While the historical record is rich with operational data from the last four centuries—from Detroit to Dien Bien Phu and Mississippi to Madagascar—there existed no philosophical analysis of COIN as a basic structure of racism, colonialism, neo-colonialism or imperialism in the Anglophone University system before the publication of my dissertation — the first dedicated to expanding the fields of Africana philosophy and Black Male Studies at the University of Edinburgh in its almost 500 year history — Thinking for the Bound and Dead: Toward a Truly Universal Theory of Human Victory (2023).[v] In this thesis, I integrated the insights of Black Male Studies (particularly the theory of phallicism), Huey P. Newton, and Sylvia Wynter to not only introduce counterinsurgency as a historical phenomenon expressed through New World settler colonialism, racialized-chattel slavery, European colonial imperialism/neo-colonialism and the various contemporary managerial strategies theorists understand to be racism against non-Western groups, but I also posited a philosophical theory – Killology/MAN3 or homo homini lupus – to explain the extent to which counterinsurgent forms of democratic liberal development, imprisonment and targeted killings are all simultaneously deployed as the primary forces of social regulation and how these are logical consequences of the dominant Western civilizational conception of what it means to be human. As I formulated it, the philosophical theory of killology seeks to explain:
“1) an evolution in the construction of [western-civilizational] threats – particularly the transformation of the ‘nigger/savage’ which justified the colonial civilizing mission to the criminal/terrorist trope which justifies a now spatially and temporally indeterminate counterinsurgent program of global pacification; 2) the civilizational mastery of counterinsurgency by the US empire (alongside this a positing of a new “universal” liberal subjectivity and economic laws which foster the modernization of all human societies from traditional to liberal free market “mass consumption” economies based on rational choice theory) via police professionalization and the construction of a prison/surveillance empire to suppress and anticipate the threat of communism, then all varieties of Black nationalism and anti-colonialism; 3) the breakthrough in technological capacity at both the level of signals intelligence or telecommunications, semi-autonomous weapons and human psychology which ground an unprecedented global surveillance apparatus, the application of drone/AI/cyber warfare operations and the desensitization of state agents towards the act of killing the designated “enemy” – making western military/police forces the deadliest in human history; and lastly, 4) the state sponsored facilitation of an evolution of the white power movement which is poised to execute a paramilitary race war in defense of Western civilization from the threat of both fundamentalist Islam as a tool of insurgent social organization and the populational threat of nonwhite people more generally.”[vi]
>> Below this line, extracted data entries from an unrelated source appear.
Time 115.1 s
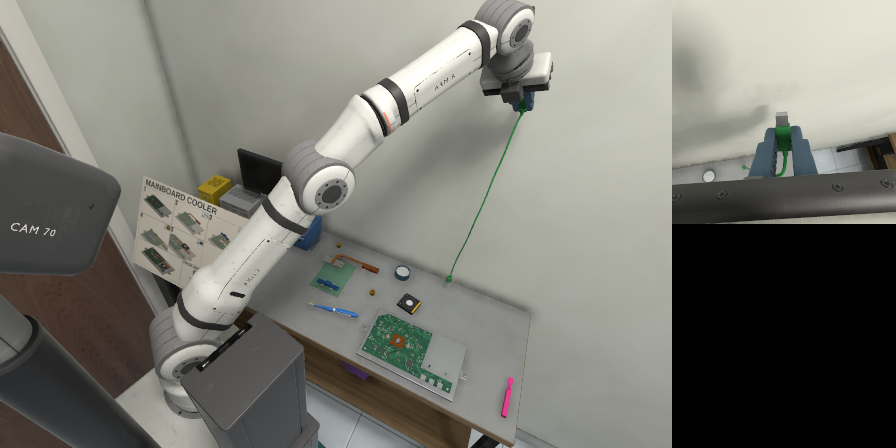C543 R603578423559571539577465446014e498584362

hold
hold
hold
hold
During my time as a postdoctoral research fellow at Purdue University, I formalized the major premise of MAN3—the racism as counterinsurgency warfare thesis—and synthesized it with Leonard Harris’s philosophical theory of necro-being. In his work Necro-Being: An Actuarial Account of Racism (2018), philosopher Leonard Harris formulated an attenuated explanatory model of racism as a force that “kills and prevents persons from being born.”[vii]Specifically, Harris argues that racism “is a polymorphous agent of death, premature births, shortened loves, starving children, debilitating theft, abusive larceny, degrading insults, and insulting stereotypes forcibly imposed.”[viii]Because he is interested in formulating an actuarial method centered on “depicting, describing, and picturing” rather than explaining, Harris avoids any kind of explanations of racism (structural, rational-intentional, volitional, etc.).[ix]Rather than tracking a causal origin or mechanisms, necro-being allows philosophers to depict racism as “a killing machine” that creates generation after generation of misery for its targets through death and ill-health (its “absolute indicators”).[x]
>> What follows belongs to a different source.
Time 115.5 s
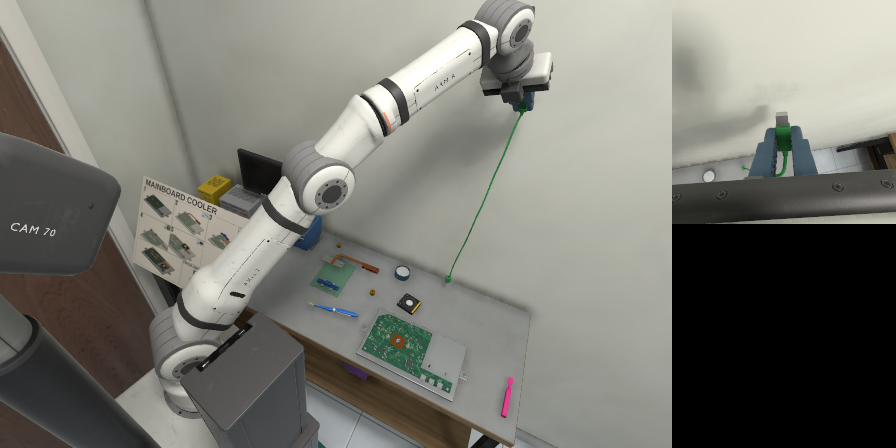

For my part, I posited a formalized synthesis between necro-being and the racism as warfare thesis that would allow philosophers to both depict and explain racism as a killing machine. Importantly, the racism as (counterinsurgency) warfare thesis (RWT) argues that:
“Given the evidence of its global and indeterminate scope of application, its weaponization of the Western humanist sciences since the 1950s, and explicit congruence with (and evolution of) colonial warfare tactics employed by Euro-American powers since at least the dawn of chattel slavery in the Americas, I argue for a conceptualization of the “various phenomena analyzed by theorists and scholars as instances of dehumanization (criminalization), state-sponsored repression, imperialism, (neo) internal/colonialism and arbitrary set violence imposed on” Black and other racialized populations to be “expressions of a broader framework that has and continues to function as the organizing principle of western defense, military and policing apparati – counterinsurgency warfare.””[xi]
Figure 1. Conceptual DAG of the racism as war thesis
More importantly, I argued that the RWT and necro-being “lay the basis for a cutting-edge philosophical project that depicts and explains racism as a killing machine. That is, a philosophical project which possesses not merely the conceptual acuity to depict the patterns of misery and death that can be discerned according to relevant demographic markers but also one able to provide a generalizable explanation of the basic principles of inter-group conflict, the evolution of unconventional Western strategic thinking, and how these tactics inform State managerialism to repress, govern, and war against racialized populations from the chattel enslavement/colonial era up to today.”[xii]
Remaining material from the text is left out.